Information Blocking

Debbie reviewed information blocking as it relates to HIM and release of information. While most of the information blocking regulation is technical in nature and relates to technical barriers such as hardware and software, there are administrative barriers such as fees, forms, policies, and authorizations that HIM should be aware of and be prepared to address.

If a request is not fulfilled for a requestor when it would be allowed under HIPAA, that is considered information blocking. Having stricter security for access than what is required by HIPAA would be considered information blocking.  Requiring more information than is needed to fulfill a request would be considered information blocking.

HIM leaders should be reviewing their policies and procedures as well as their authorizations and ID requirements to ensure they are incompliance with the information blocking rules.

Julia strongly recommends reviewing the rejection letter policies to ensure your best practices align with the new rules. Rejecting requests for reasons such as electronic signatures, original signatures, stricter rules around expiration dates, requests for any and all, etc. may represent information blocking concerns.

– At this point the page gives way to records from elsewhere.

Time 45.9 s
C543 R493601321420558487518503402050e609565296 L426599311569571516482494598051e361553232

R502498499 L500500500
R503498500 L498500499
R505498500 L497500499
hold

Continued Disclosure Management Trends Aside from HIPAA and Information Blocking

Digital requests are expected to continue to increase. Having the technology to intake these requests and manage them in a timely and accurate manner is of utmost importance. Working to centralize those requests to a group of individuals for managing, processing, and accountability is something to strive for in ensuring you can meet these demands. This is where it is vitally important to have the right vendor partner who has the technology to support your organization.

Hybrid workforces and staffing challenges will be a continuing trend.  Verisma has workforce training and support centers located throughout the country with a main distribution center located in Syracuse, NY. Verisma can also supply on-site support as well. Again, having the right vendor who can be flexible and work with you to meet your needs will help your organization through these continuing workforce challenges.

In conclusion, it is not too soon to prepare your department and your organization for these proposed changes and ongoing disclosure management trends. Prepare your organization by educating your administration, legal, risk, and other department leaders on the proposed changes and what they will mean for your organization. Review your current policies, procedures, and authorizations and make the changes now.  Seek out technology that can help you and work closely with an ROI vendor who can support you to achieve your goals. HIM leaders should be the ones to lead the way to their organization’s compliance and success!